Look at the model in this stock photo. Her phone's all busted! What even kind of phone is that? It's nondescript enough to be brand-amorphous and non-liable for copyright infringement or trademark violations!

But whatever it is, we can fix it.

Our Mission 

We're all stuck on Tehachapi mountain together. Don't save your phone repairs for your monthly CostCo run to Bakersfield. But pick me up a pallet of Slim Jims next time?

Why Repair?

I'm big into repairing over replacing. You'll get that when you see my old-ass car in the driveway. Beyond saving money, repairing prevents waste and helps the environment.

Plus, who wants to buy a different-shaped charger like every 5 years? Blech.

Why Choose Us?

Quality Service

We've broken enough stuff to know how to fix just about anything.

Seeing this in writing, I realize that doesn't sound SUPER comforting, but that's how you know it's not a lie.

Satisfaction Guaranteed

This is a small town.

We can't afford to screw up anything enough to get a bad reputation here.
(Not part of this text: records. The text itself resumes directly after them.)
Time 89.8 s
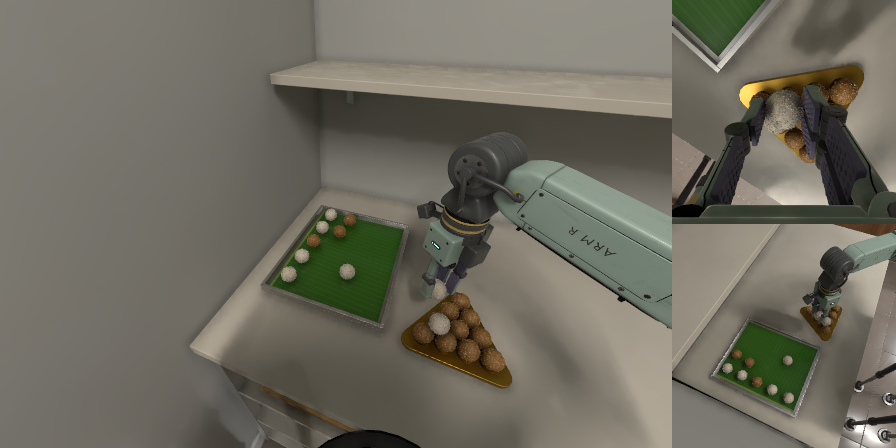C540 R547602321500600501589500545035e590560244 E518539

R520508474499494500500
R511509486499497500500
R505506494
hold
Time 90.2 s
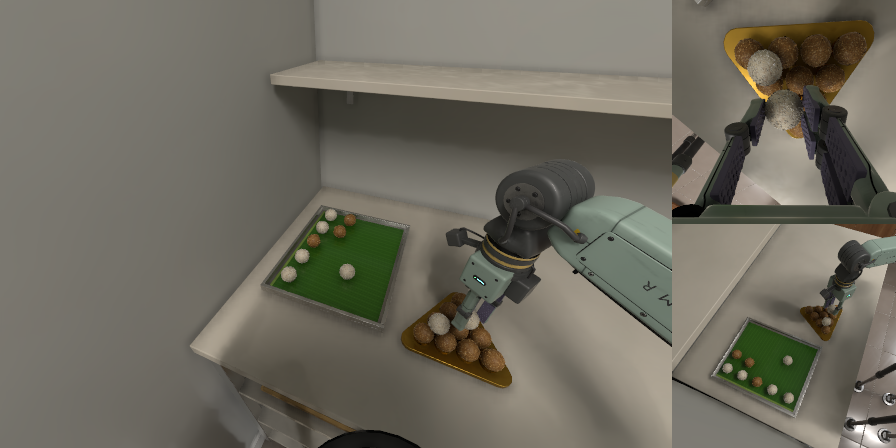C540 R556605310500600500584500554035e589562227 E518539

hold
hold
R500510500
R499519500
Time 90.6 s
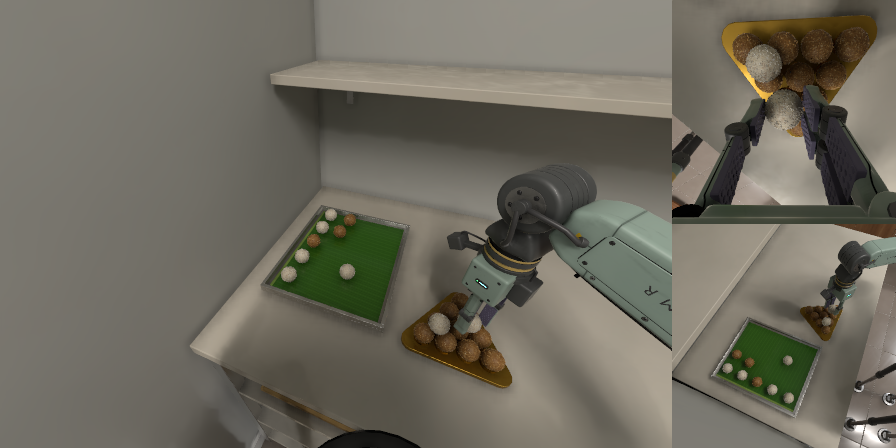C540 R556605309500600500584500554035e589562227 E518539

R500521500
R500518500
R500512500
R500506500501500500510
We'll get it done right, or else we have to disappear into the desert like a mirage.

Free Diagnostics

We'll tell you what's wrong with it for free, but we'll charge you before we shame you for breaking it. Promise.

Award-Winning

All right, this one's a straight-up lie.

Unless you got any awards you want to give us? Most Improved? Class Clown?

Jarrod Tiede

Lead Phone De-Crackulator

Jarrod cut his teeth (and ruined his back) as a Wind Turbine Technician all around the Tehachapi Pass. Now, he prefers his electrical work to be a little closer to the ground.